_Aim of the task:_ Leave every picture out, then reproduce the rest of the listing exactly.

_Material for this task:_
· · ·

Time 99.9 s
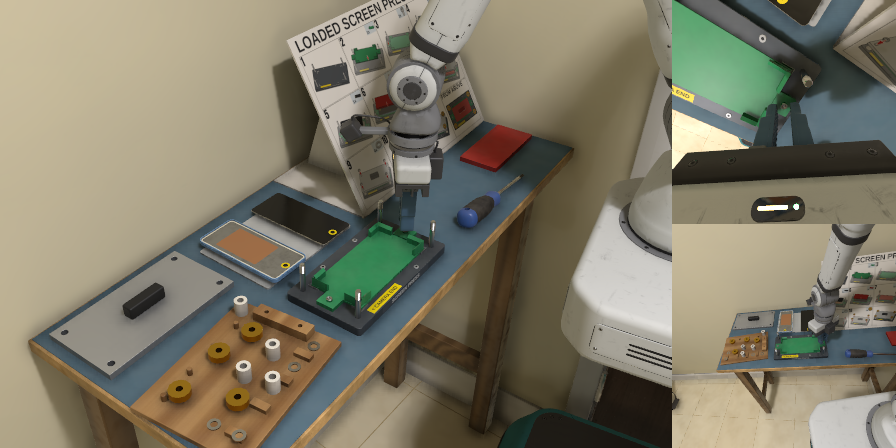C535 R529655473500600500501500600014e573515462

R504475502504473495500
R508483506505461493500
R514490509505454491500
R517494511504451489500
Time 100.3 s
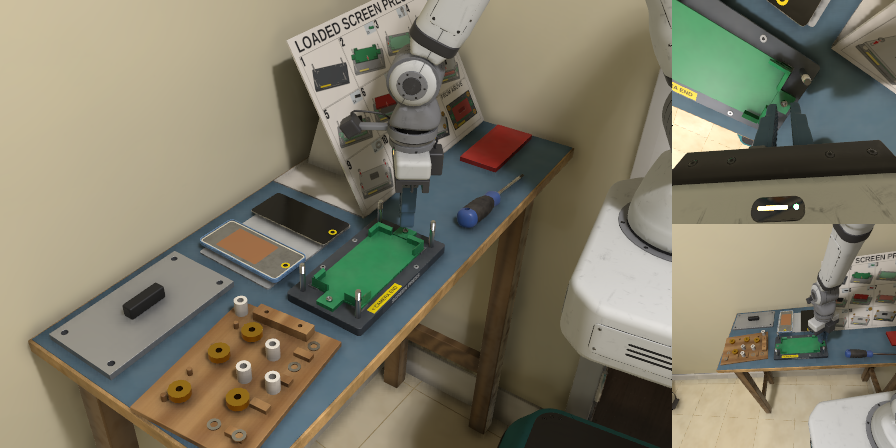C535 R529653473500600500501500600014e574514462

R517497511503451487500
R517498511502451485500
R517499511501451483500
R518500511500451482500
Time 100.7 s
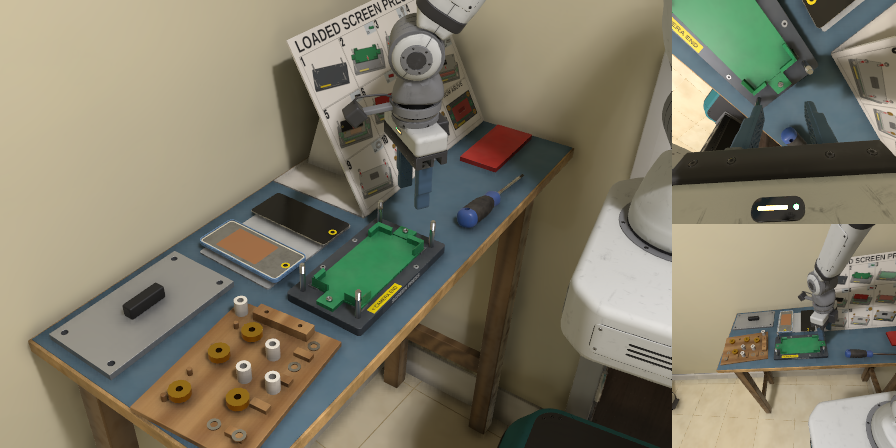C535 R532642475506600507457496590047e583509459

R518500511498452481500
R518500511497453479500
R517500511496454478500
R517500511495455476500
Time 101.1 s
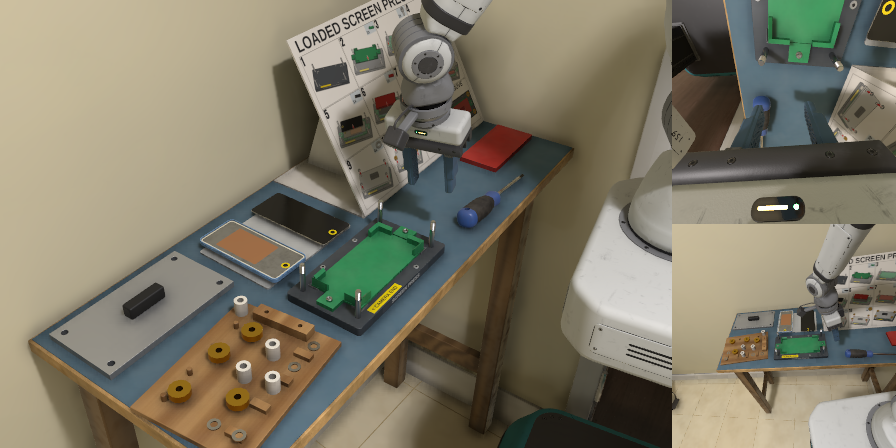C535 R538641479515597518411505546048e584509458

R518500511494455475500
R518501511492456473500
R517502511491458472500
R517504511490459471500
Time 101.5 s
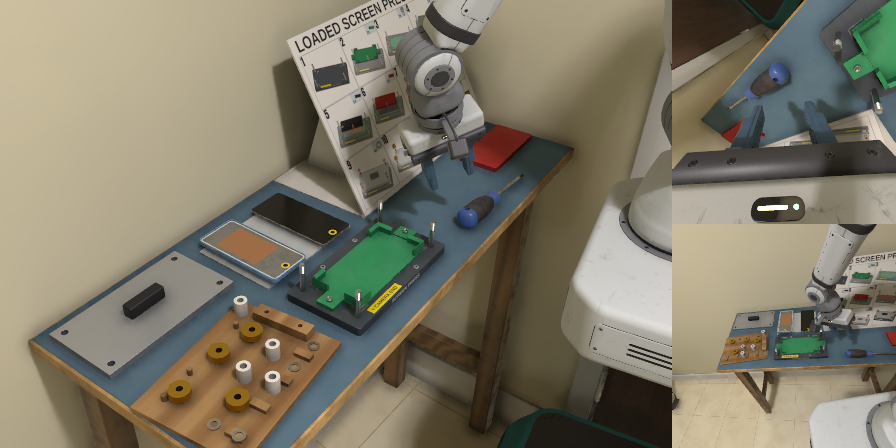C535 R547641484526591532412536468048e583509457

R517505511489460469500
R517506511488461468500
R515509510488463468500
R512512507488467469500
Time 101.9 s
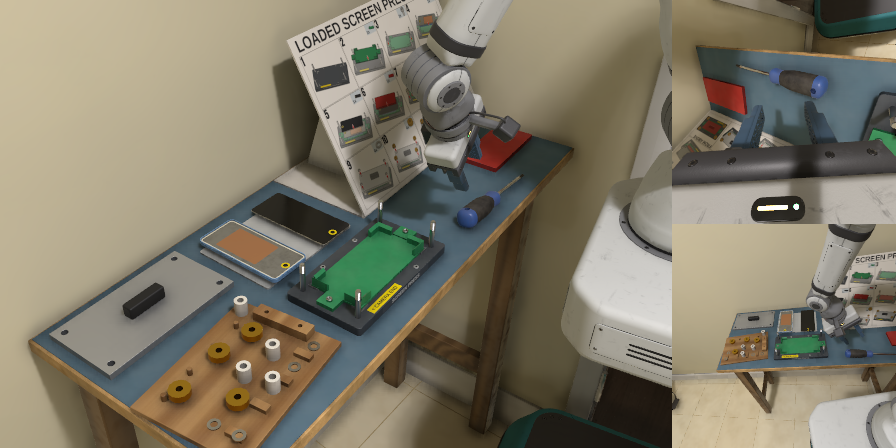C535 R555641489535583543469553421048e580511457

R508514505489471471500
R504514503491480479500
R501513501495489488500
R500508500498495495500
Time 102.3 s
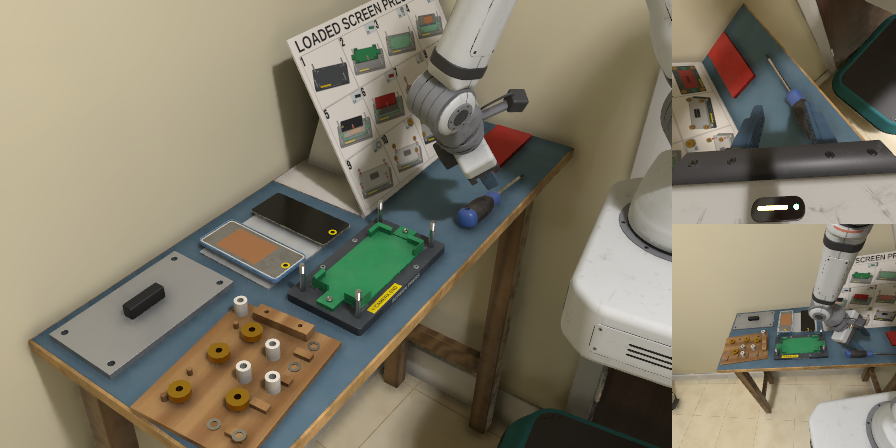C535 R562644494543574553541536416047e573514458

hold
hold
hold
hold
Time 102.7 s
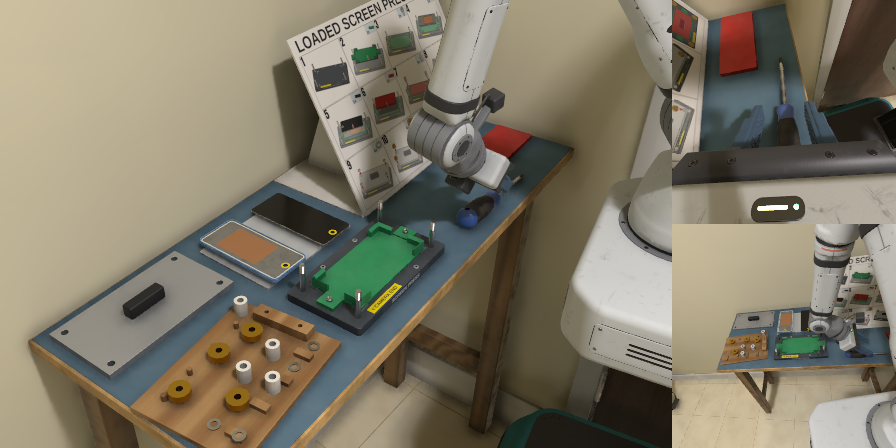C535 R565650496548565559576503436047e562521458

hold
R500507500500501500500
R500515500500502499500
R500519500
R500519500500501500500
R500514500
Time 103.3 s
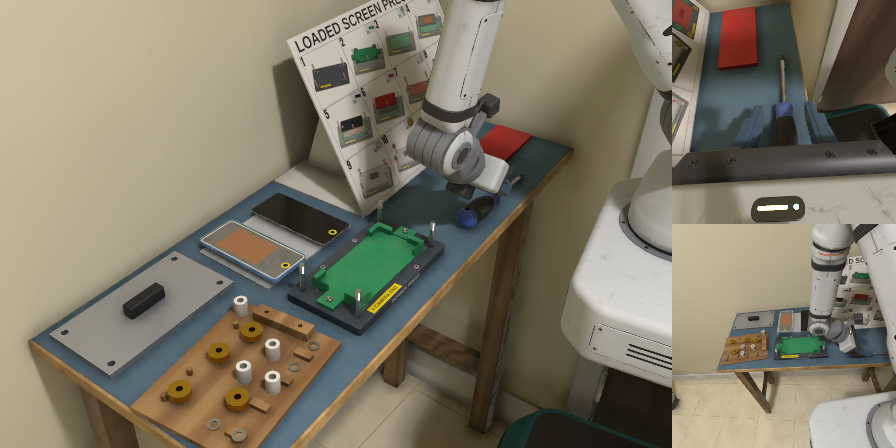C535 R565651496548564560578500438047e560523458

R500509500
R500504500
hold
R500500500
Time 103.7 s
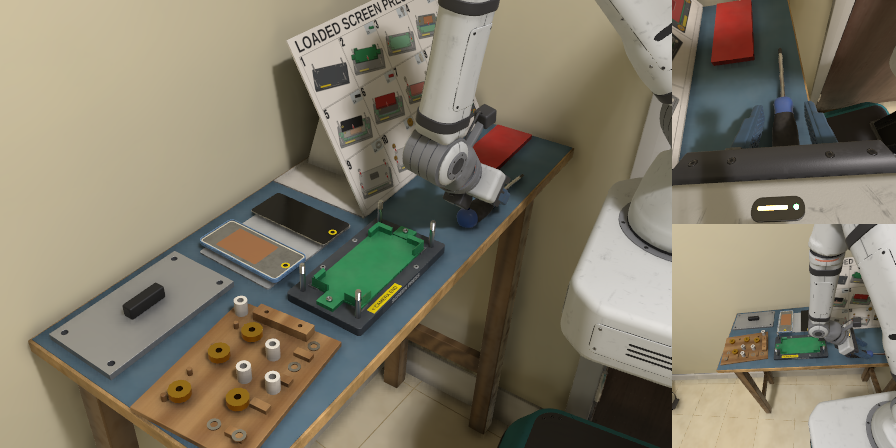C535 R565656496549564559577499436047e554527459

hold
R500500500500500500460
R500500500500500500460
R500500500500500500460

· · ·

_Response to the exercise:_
Time 99.9 s
C535 R529655473500600500501500600014e573515462

R504475502504473495500
R508483506505461493500
R514490509505454491500
R517494511504451489500
Time 100.3 s
C535 R529653473500600500501500600014e574514462

R517497511503451487500
R517498511502451485500
R517499511501451483500
R518500511500451482500
Time 100.7 s
C535 R532642475506600507457496590047e583509459

R518500511498452481500
R518500511497453479500
R517500511496454478500
R517500511495455476500
Time 101.1 s
C535 R538641479515597518411505546048e584509458

R518500511494455475500
R518501511492456473500
R517502511491458472500
R517504511490459471500
Time 101.5 s
C535 R547641484526591532412536468048e583509457

R517505511489460469500
R517506511488461468500
R515509510488463468500
R512512507488467469500
Time 101.9 s
C535 R555641489535583543469553421048e580511457

R508514505489471471500
R504514503491480479500
R501513501495489488500
R500508500498495495500
Time 102.3 s
C535 R562644494543574553541536416047e573514458

hold
hold
hold
hold
Time 102.7 s
C535 R565650496548565559576503436047e562521458

hold
R500507500500501500500
R500515500500502499500
R500519500
R500519500500501500500
R500514500
Time 103.3 s
C535 R565651496548564560578500438047e560523458

R500509500
R500504500
hold
R500500500
Time 103.7 s
C535 R565656496549564559577499436047e554527459

hold
R500500500500500500460
R500500500500500500460
R500500500500500500460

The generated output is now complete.